For a reference forecast we use a variation of the current manual forecast method, which is to project the detected storm forward at its detected velocity for the nowcast period and to define the probability of the swept-out area to be one and the rest zero (Fig. 11). We refer to this as the “advected threat area forecast.”

Fig. 11.

Schematic diagram showing the advected threat area forecast modeled on current manual practice that is used as the reference forecast in calculating the BSS. Here a detected thunderstorm is swept forward along the detected velocity vector to a new position at the end of the nowcast period, with the swept out area defined as having a thunderstorm strike probability of 1, and the rest 0.

Fig. 11.

Schematic diagram showing the advected threat area forecast modeled on current manual practice that is used as the reference forecast in calculating the BSS. Here a detected thunderstorm is swept forward along the detected velocity vector to a new position at the end of the nowcast period, with the swept out area defined as having a thunderstorm strike probability of 1, and the rest 0.

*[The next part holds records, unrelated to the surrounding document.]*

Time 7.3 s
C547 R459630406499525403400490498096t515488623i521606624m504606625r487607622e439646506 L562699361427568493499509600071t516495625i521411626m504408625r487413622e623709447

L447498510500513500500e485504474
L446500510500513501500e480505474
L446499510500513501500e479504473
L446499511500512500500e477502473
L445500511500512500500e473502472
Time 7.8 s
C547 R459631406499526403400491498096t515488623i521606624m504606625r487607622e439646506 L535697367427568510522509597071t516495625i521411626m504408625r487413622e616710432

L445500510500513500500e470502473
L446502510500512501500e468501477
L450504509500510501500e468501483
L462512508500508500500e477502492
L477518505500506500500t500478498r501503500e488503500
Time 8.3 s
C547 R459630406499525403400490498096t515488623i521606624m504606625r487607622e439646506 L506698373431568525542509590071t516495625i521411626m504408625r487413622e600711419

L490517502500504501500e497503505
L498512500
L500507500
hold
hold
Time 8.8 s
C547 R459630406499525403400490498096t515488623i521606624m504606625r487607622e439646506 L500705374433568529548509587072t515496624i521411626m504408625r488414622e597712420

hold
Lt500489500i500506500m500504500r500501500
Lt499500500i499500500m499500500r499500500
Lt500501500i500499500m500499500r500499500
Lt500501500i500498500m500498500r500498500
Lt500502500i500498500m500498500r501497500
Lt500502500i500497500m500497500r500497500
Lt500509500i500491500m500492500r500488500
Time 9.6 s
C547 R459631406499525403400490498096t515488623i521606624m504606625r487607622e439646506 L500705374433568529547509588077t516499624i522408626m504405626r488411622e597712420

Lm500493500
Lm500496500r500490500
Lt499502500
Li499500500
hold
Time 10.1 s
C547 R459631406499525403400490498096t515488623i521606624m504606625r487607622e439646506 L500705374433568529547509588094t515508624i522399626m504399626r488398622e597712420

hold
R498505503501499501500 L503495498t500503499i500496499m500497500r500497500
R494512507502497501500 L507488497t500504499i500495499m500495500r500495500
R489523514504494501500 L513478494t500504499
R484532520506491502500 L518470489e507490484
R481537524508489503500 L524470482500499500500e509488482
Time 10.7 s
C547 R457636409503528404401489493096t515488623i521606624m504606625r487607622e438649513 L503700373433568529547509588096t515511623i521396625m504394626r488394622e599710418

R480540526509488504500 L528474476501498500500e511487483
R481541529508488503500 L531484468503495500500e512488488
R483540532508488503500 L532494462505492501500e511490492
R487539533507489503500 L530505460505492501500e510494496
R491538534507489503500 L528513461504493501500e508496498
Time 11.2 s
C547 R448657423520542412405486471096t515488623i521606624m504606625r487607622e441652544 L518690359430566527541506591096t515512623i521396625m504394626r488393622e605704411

To get an initial assessment of the performance of THESPA to forecast thunderstorm strike probability, we examined the aforementioned Sydney dataset. Since this dataset was also used to determine the speed and direction standard deviations for THESPA, this initial study is not as useful a guide to the performance as an independent dataset but can be viewed as an upper bound on system performance. Overall, higher nowcast strike probabilities were associated with higher observed frequency of thunderstorm detection, which means THESPA was working correctly. When verified for all storms THESPA had a tendency to overestimate the probabilities, particularly at the highest values (Fig. 12a). These higher probabilities, in general over 0.8, were for regions close to the original storm. The drop in observed frequency for these regions was due to weak storms that were not subsequently detected, that is, having a storm lifetime of one radar scan cycle (hereafter called a “storm lifetime of one step”). When these weak storms were filtered out using VIL greater than 30 kg m−2 as a criterion, the reliability improved substantially (Fig. 12b). To confirm this explanation, it was found that the number of storms with a lifetime of one step in the dataset was 175, or about 10% of the total, but when storms with VIL under 30 kg m−2 were filtered out, the number of storms with a lifetime of one step was 21, or about 1.2%. The smaller number of cases at these higher probabilities (around 100 pixels per probability increment) also gave noisy or erratic results due to limited statistical sampling. Interestingly, these results are not reflected in the BSS, which shows little change between filtered and nonfiltered data. Even though the BS is halved, that is, improved, for the filtered data (Table 1), filtering the data also improved the advected forecast.

Fig. 12.

Reliability diagrams for thunderstorm strike probability computed from the original 1682 Sydney TITAN storm tracks with σV = 10 km h−1 and σθ = 30° for (a) all thunderstorms and (b) only those storms with VIL greater than 30 kg m−2. The diagonal line indicates perfect reliability. The sharpness diagram at upper left on each chart shows the number of times each probability value (horizontal axis, linear scale) was predicted (vertical axis, logarithmic scale). The BSS for (a) was 0.31 and for (b) was 0.29, with respect to the advected threat area forecast.

Fig. 12.

Reliability diagrams for thunderstorm strike probability computed from the original 1682 Sydney TITAN storm tracks with σV = 10 km h−1 and σθ = 30° for (a) all thunderstorms and (b) only those storms with VIL greater than 30 kg m−2. The diagonal line indicates perfect reliability. The sharpness diagram at upper left on each chart shows the number of times each probability value (horizontal axis, linear scale) was predicted (vertical axis, logarithmic scale). The BSS for (a) was 0.31 and for (b) was 0.29, with respect to the advected threat area forecast.

Table 1.

BS for THESPA (BS Th), BS for advected forecast (BS ad), resulting BSS, and percentage of short-lived storms, (i.e., lifetimes of fewer than four steps) for cases of filtering and not filtering on VIL less than 30 kg m−2 for datasets of Beijing data thresholded on 45, 40, and 35 dBZ and the Sydney data. In general, the smaller the percentage of short-lived storms, the better the BSS.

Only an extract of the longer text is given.